Thermodynamic and transport anomalies near isotropic-nematic phase transition

TL;DR

This study uses computer simulations to analyze thermodynamic and transport anomalies near the isotropic-nematic phase transition in liquid crystals, revealing non-monotonic behaviors linked to pseudo-nematic domains.

Contribution

It provides a theoretical explanation for anomalies near the I-N transition by connecting them to pseudo-nematic domains and translation-rotation coupling at the molecular level.

Findings

Non-monotonic variation of specific heat, sound attenuation, and thermal diffusivity near I-N transition

Cusp-like behavior of sound attenuation coefficient

Anomalies attributed to formation and melting of pseudo-nematic domains

Abstract

A theoretical study of the variation of thermodynamic and transport properties of calamitic liquid crystals across the isotropic-nematic phase transition is carried out by calculating the {\it wavenumber (k) and time (t)} dependent intermediate scattering function of the liquid, via computer simulations of model nematogens.
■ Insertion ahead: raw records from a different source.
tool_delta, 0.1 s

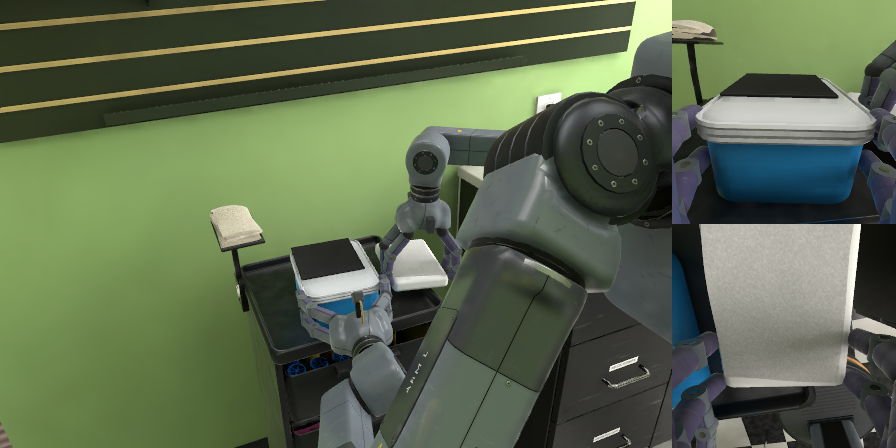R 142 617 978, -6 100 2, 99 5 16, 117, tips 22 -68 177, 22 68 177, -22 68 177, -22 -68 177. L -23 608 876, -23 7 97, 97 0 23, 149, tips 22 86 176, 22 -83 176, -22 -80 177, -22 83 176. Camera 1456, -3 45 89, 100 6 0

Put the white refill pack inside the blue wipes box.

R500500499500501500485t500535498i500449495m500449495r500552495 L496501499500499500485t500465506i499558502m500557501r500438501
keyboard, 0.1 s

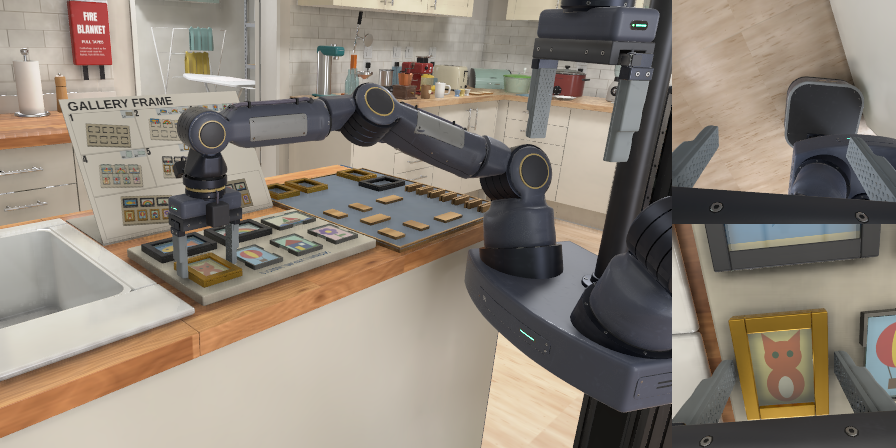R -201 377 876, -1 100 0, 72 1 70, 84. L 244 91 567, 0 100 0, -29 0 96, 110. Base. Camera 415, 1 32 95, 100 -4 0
The objective is to understand the experimentally observed anomalies and sharp variation in many thermodynamic and transport properties, namely specific heat $C$, sound attenuation coefficient $\Gamma$, thermal diffusivity $D_T$ and sound velocity $c_s$ are as the I-N transition is approached from the isotropic side. The small wavelength limit of the calculated intermediate scattering function $F(k,t)$ is used to obtain the ratio of specific heats $\gamma$ and other properties mentioned above. We find that all of them show non-monotonic variations near the I-N transition, with $\Gamma$ showing a cusp-like behavior. We suggest that the observed anomalous features are a direct consequence of the existence of pseudo-nematic domains in the system near the phase boundary and the melting and formation of such domains give rise to sound attenuation and also to the observed specific heat anomaly. A theoretical description of these anomalies should invoke translation-rotation coupling at molecular level. While the heterogeneous dynamics observed here bear resemblance to that in deeply supercooled liquids near glass transition, the thermodynamic anomalies articulated here are largely absent in supercooled liquids.